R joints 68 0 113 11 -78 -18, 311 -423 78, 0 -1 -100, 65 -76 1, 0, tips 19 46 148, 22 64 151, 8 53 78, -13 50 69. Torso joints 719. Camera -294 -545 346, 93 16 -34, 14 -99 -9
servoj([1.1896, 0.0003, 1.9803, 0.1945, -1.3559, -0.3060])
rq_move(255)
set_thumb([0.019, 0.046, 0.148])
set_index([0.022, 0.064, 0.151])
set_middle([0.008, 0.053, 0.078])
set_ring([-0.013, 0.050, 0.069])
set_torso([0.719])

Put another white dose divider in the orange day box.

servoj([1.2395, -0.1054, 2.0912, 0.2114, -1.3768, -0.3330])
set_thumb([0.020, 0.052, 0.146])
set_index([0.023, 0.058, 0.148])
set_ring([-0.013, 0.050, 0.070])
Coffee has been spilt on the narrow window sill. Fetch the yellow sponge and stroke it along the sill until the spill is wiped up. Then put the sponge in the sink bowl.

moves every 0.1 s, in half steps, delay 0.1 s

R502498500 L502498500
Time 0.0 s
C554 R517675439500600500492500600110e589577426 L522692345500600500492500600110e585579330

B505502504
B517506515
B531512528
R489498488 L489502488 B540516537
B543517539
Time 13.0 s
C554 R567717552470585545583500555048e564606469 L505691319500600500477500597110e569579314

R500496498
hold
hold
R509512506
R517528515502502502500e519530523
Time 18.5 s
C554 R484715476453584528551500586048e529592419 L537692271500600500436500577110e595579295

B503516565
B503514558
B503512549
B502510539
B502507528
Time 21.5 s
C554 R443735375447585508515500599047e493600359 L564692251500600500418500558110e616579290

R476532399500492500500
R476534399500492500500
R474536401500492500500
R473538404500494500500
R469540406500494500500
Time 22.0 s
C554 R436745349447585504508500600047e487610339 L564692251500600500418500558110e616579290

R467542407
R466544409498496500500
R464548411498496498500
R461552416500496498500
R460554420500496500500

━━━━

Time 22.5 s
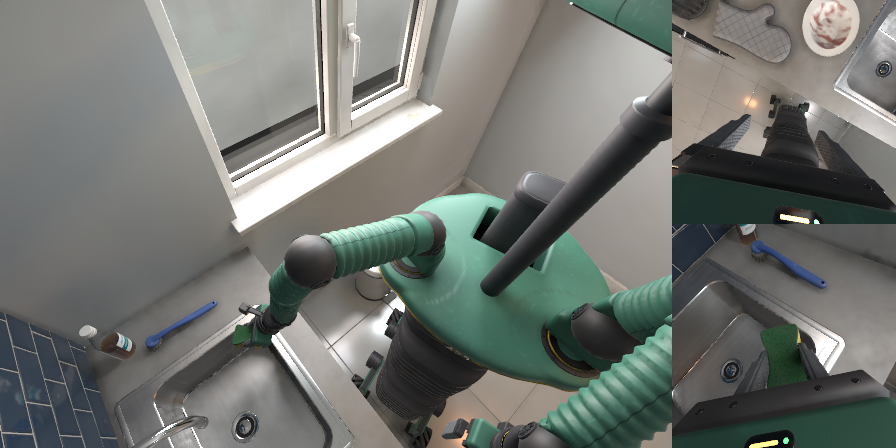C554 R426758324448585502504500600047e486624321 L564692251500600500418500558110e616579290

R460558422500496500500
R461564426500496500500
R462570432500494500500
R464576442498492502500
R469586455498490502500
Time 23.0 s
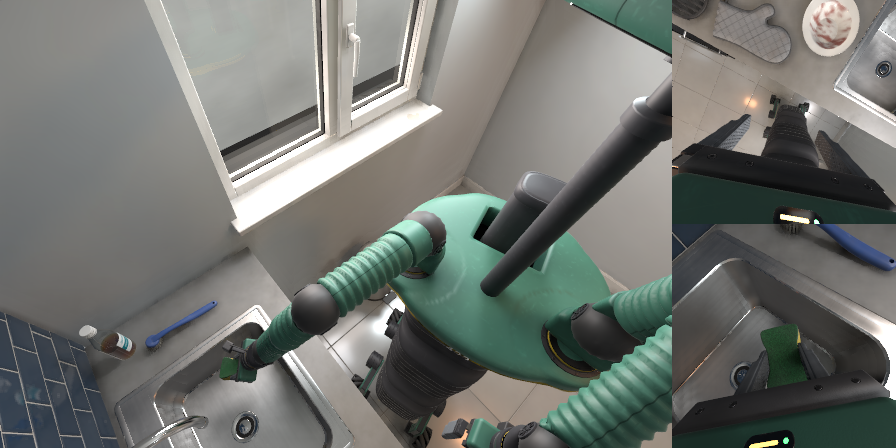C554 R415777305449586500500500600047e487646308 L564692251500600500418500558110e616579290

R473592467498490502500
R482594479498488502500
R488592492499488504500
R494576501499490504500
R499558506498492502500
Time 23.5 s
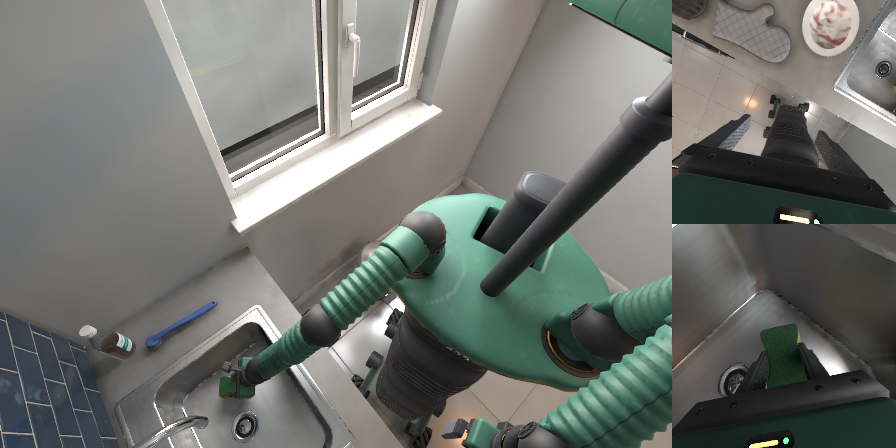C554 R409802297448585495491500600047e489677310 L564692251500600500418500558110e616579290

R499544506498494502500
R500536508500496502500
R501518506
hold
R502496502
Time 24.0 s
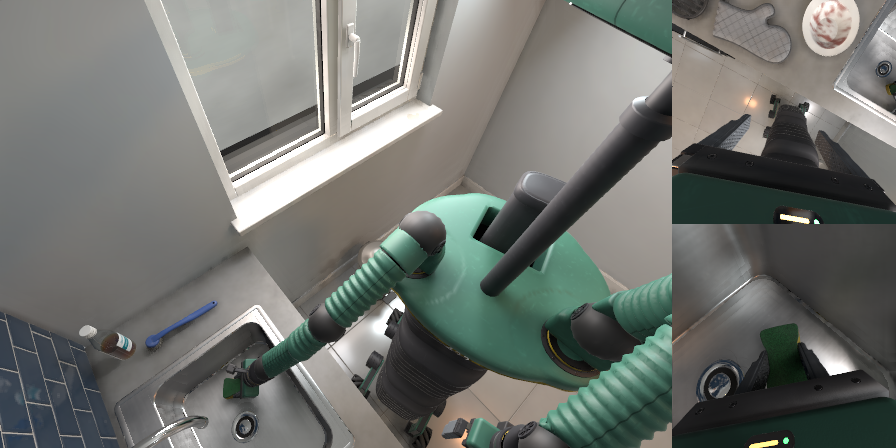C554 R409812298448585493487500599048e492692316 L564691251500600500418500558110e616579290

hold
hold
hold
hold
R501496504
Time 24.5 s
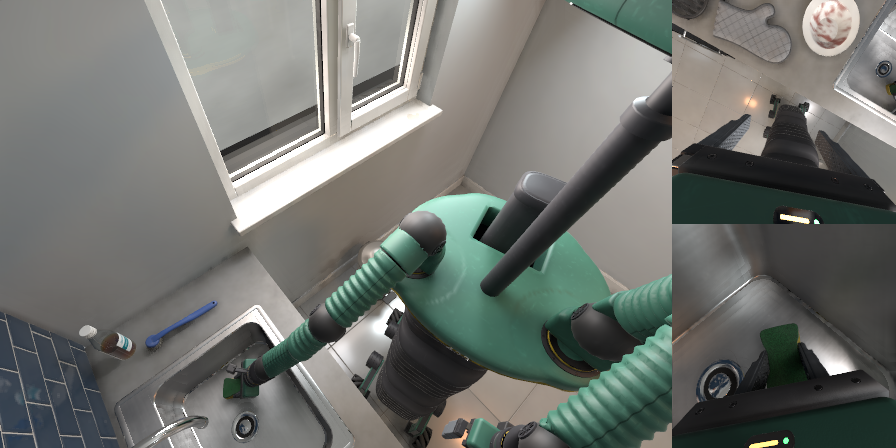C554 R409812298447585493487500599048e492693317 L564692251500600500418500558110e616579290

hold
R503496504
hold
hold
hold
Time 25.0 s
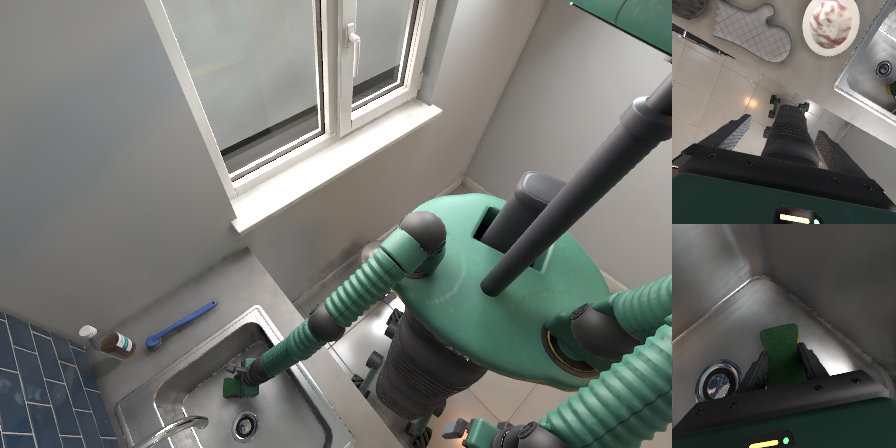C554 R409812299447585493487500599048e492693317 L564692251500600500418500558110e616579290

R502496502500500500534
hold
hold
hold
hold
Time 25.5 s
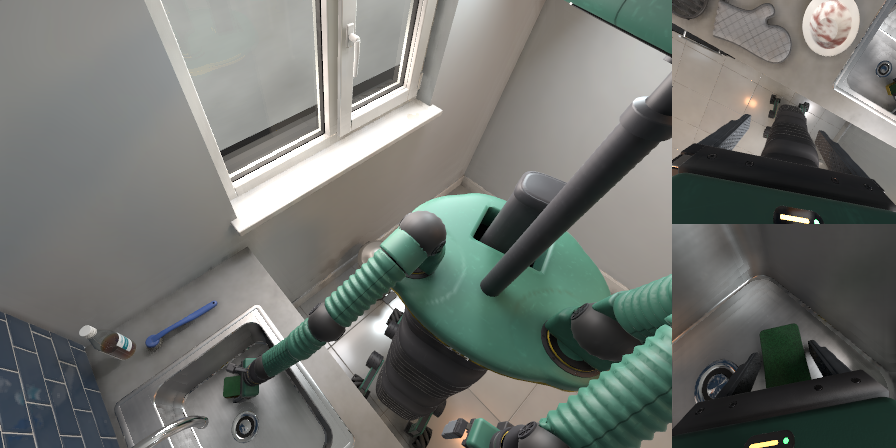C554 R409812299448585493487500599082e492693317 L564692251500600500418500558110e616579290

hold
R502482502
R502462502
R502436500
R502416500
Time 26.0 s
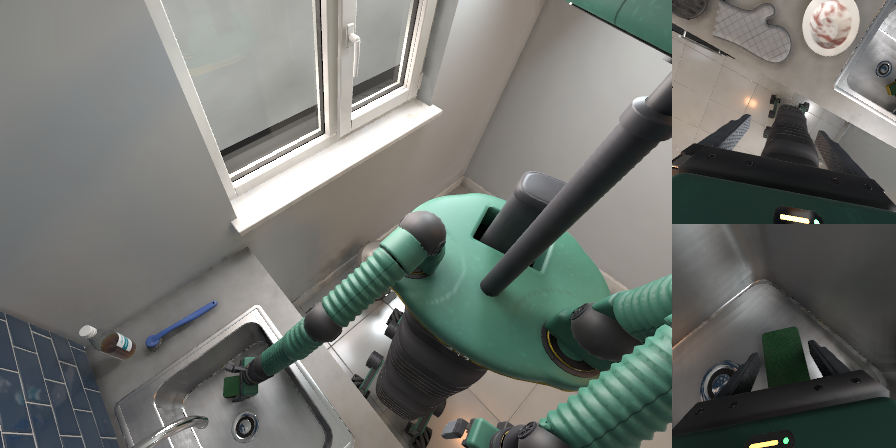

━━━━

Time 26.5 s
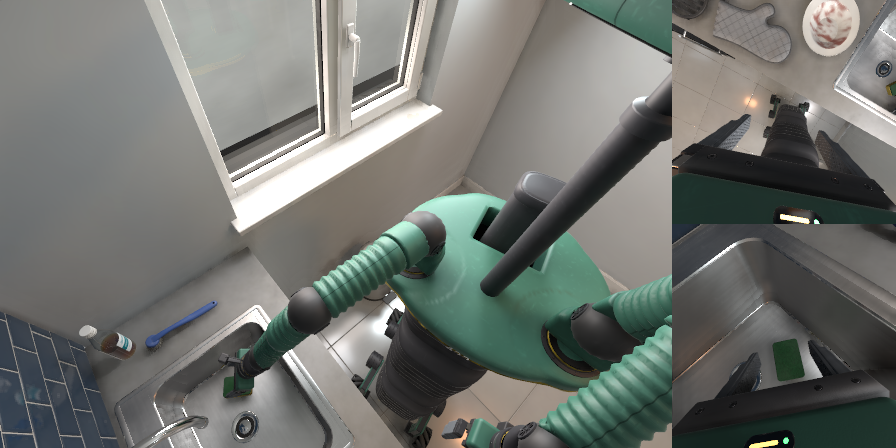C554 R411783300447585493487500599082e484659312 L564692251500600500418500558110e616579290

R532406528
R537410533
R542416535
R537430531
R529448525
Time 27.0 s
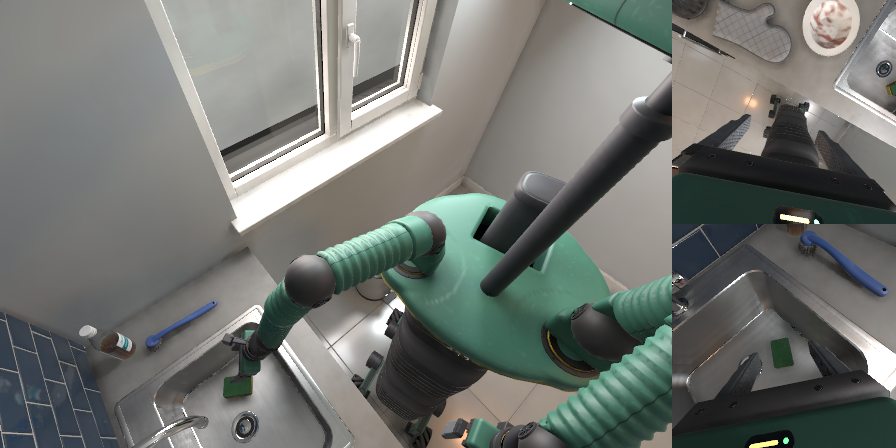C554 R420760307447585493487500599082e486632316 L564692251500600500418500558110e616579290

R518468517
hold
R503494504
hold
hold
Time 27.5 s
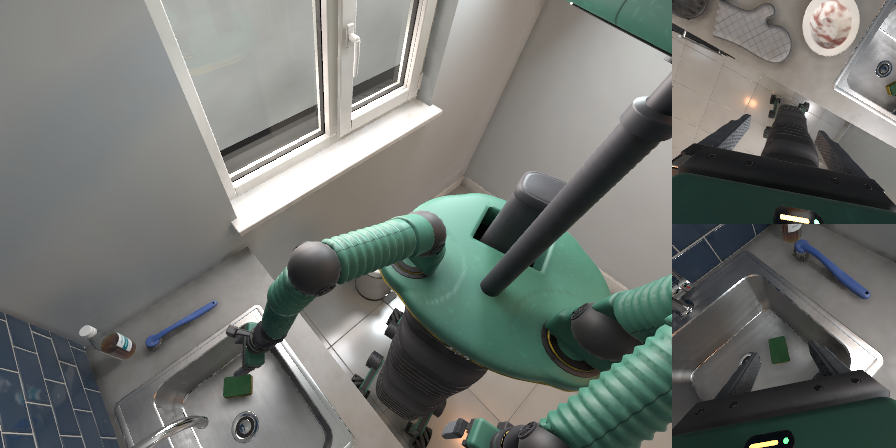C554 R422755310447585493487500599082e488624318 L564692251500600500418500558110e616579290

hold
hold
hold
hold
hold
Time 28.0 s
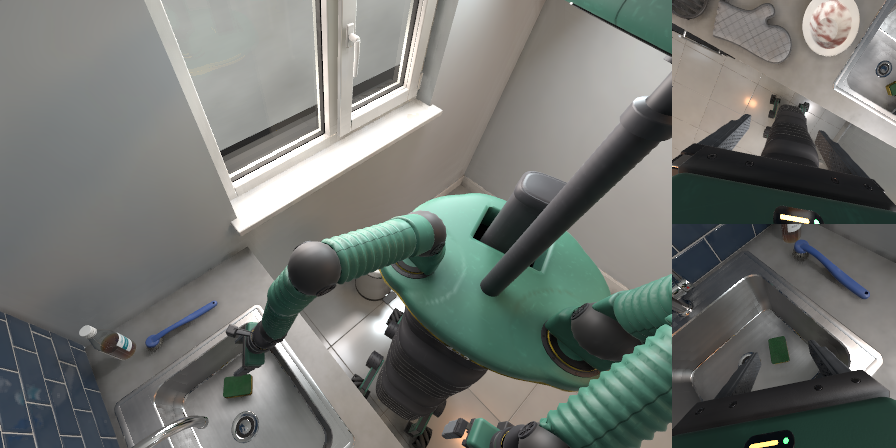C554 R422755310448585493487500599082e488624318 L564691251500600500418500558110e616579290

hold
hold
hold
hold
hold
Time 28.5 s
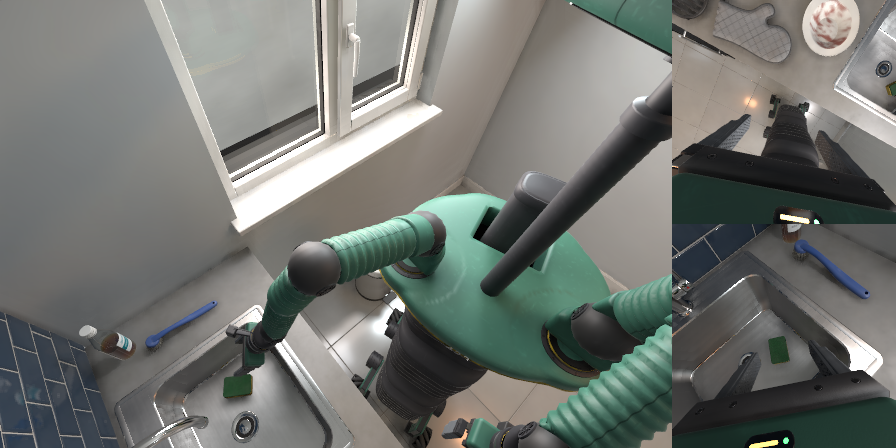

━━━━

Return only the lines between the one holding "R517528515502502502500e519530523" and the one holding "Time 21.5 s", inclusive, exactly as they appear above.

R517528515502502502500e519530523
Time 18.5 s
C554 R484715476453584528551500586048e529592419 L537692271500600500436500577110e595579295

B503516565
B503514558
B503512549
B502510539
B502507528
Time 21.5 s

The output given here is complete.